About Cold Mountain
Han Shan was an iconoclastic poet who spent time separately in solitude and at monasteries. His poems were found and compiled as always a testament to the uncanny wisdom and music they contained. As in the tradition of Chinese Poesy, the poems were sung out in the Cold Mountain era, all the way to now.
Following the way of Crazy Wisdom, Han Shan stood neither in the trenches of Taoism nor Buddhism, his Dharma loose-and-free, no different from his many verses of poetry. It is conjectured that some of the tales of Cold Mountain are myths—whether this is or is not the case, one thing is sure—The Poet is Gone.
About the Translator
Bill Porter assumes the pen name Red Pine for his translation work. He was born in Los Angeles in 1943, grew up in the Idaho Panhandle, served a tour of duty in the US Army, graduated from the University of California with a degree in anthropology, and attended graduate school at Columbia University.
Uninspired by the prospect of an academic career, he dropped out of Columbia and moved to a Buddhist monastery in Taiwan. He struck out on his own after four years with the monks and nuns. Eventually, he found work at English-language radio stations in Taiwan and Hong Kong, where he interviewed local dignitaries and produced more than a thousand programs about his travels in China.
His translations have been honored with a number of awards, including two NEA translation fellowships, a PEN Translation Prize, and the inaugural Asian Literature Award of the American Literary Translators Association. His Kind and His Way are honored in the movie===Dancing with the Dead (which one wonders sounds eerily similar to a long, strange trip…). He lives in Port Townsend, Washington.
How Does One Know Tao?
Who, precisely, is a poet? How do we find the gone ones? If my life were a bestseller, I probably would’ve opened the Collected Songs with such questions weighing on me, heavy—alas! Such is not the case. Instead, I opened to nothing in mind.

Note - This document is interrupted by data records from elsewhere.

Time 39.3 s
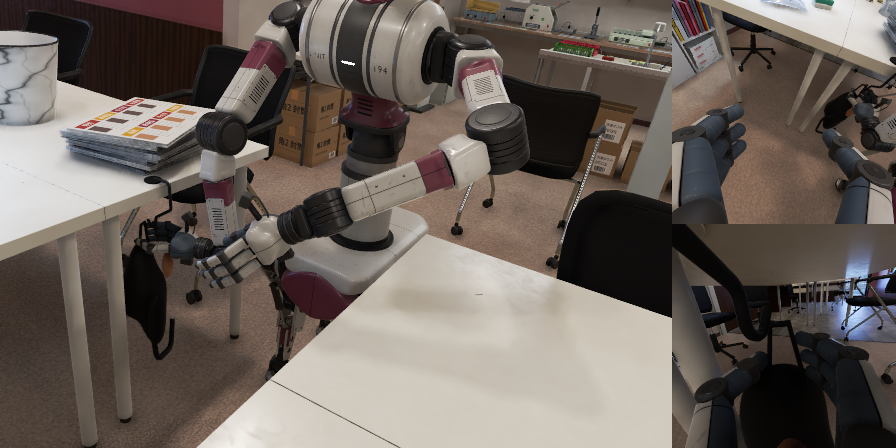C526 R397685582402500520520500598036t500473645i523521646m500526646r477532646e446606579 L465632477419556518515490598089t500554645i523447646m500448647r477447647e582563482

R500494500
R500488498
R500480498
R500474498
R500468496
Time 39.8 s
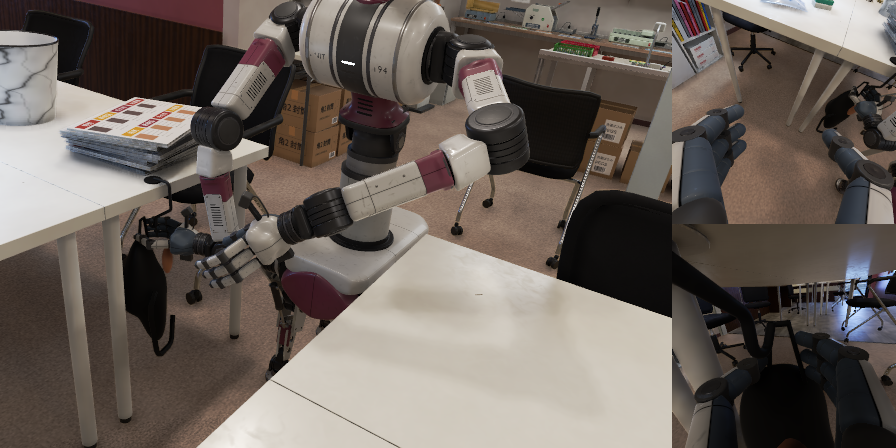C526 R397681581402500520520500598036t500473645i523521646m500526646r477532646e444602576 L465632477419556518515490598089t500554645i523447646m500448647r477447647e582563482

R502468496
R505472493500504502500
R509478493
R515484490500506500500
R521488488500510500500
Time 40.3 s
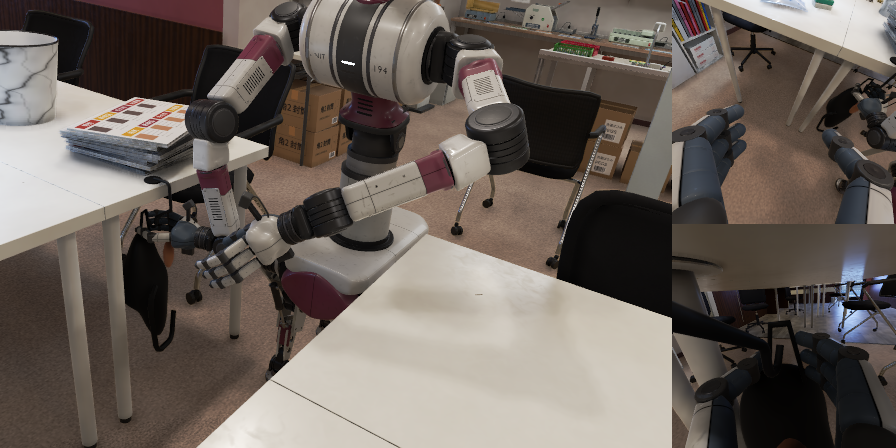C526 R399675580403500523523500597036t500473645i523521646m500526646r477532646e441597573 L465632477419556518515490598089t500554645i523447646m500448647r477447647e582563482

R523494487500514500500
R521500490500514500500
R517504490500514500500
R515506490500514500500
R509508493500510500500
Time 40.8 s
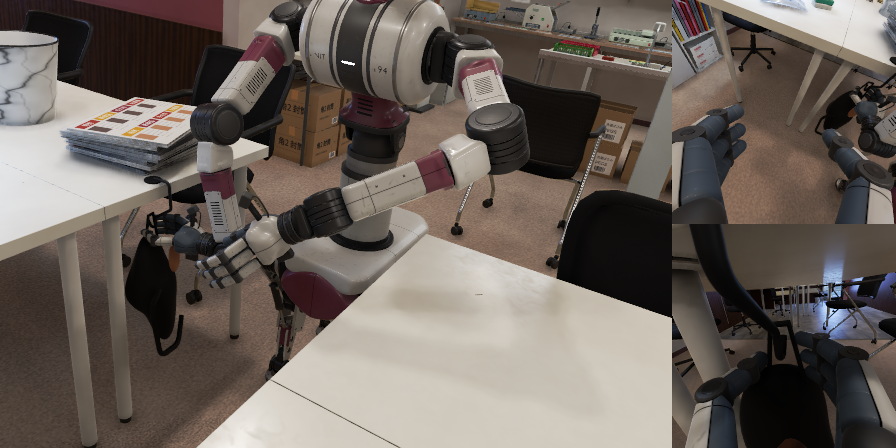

‘Dedicated to Han Shan’ (thanks to the Internet Archive for preserving a copy with the inscription!) is the simple opening of an age-defining book, featuring the Way of poet Gary Snyder—Dharma Bums. Indeed, it is one and the same Han Shan- Cold Mountain whose most Zen poems that break apart the mind have been translated by Red Pine.
The introductions in the Revised & Expanded editions clearly show us the Dharma’s mettle in our age.
Bill skillfully paints the life and mystery that is Han Shan—to some, more myth than man? – and his kinfolk, Feng-kan & Shih-te, so colorfully that we find ourselves gone to climes that feature vistas of rivers and mountains.
Most portentously, upon completing the conjectures, Bill provides the reader with many academician’s explanations of the Poet Cold Mountain. My mind begged—
“And you, Red Pine—how do you see Cold Mountain?”
There begins Bill’s own offering to the Great Mystery of Cold Mountain.
John Blofeld, too, is no less. He provides an introduction that really whets the appetite to dive head-first into Cold Mountain’s Way. One tastes the hint of a highly way-found individual with John—the introduction for this volume of Cold Mountain poems is a piece of radiant Dharma.
The work of a single night, perhaps a single sitting even—amidst whiskey and later Tibetan chanting– is there yet hope left, wonders one.
Cold Mountain Poems
The poems lay bare. Each verse is sure to make us live, through and through, the reverberations of a wholly integrated Mad man.
It remains especially tasteful to remember that Han Shan wrote poems everywhere! On stones, walls, trees, spit-in-the-wind: it behooves to associate the poems with such a varied range of what one can truly call “Mixed” media!
The versatility of this Mind to compactly express the Great, Infinite, ever-expansive Tao, or Sunyata, is no less than the fruits of the great tree of enlightenment mentioned in the Buddhavatamsaka Sutra. They breed the tears of compassion—that water that nourishes the roots of this tree.
Funny—Han Shan, an entire one like no one, sparks the most Divine notes of the “real-that-lay-bare” in full-bodied language; one cannot but help chuckle… and cackle too!
An Anarchist? – yes, we would be well to suspect Han Shan to take most suitably towards and turn on to poet Dale Pendell’s Horizon Anarchism; even, maybe, crazy Ikkyu’s requests to not allow any Artificial Paradise to sway one the True Way.
And Lastly
Bill has done an excellent service to generations of humans, especially to the long, unbroken thread of a timeless tradition. The book births the subtle scents of the crazy hermit mountain men who would accept nothing less than Nothing! Red Pine—for this work, thanks!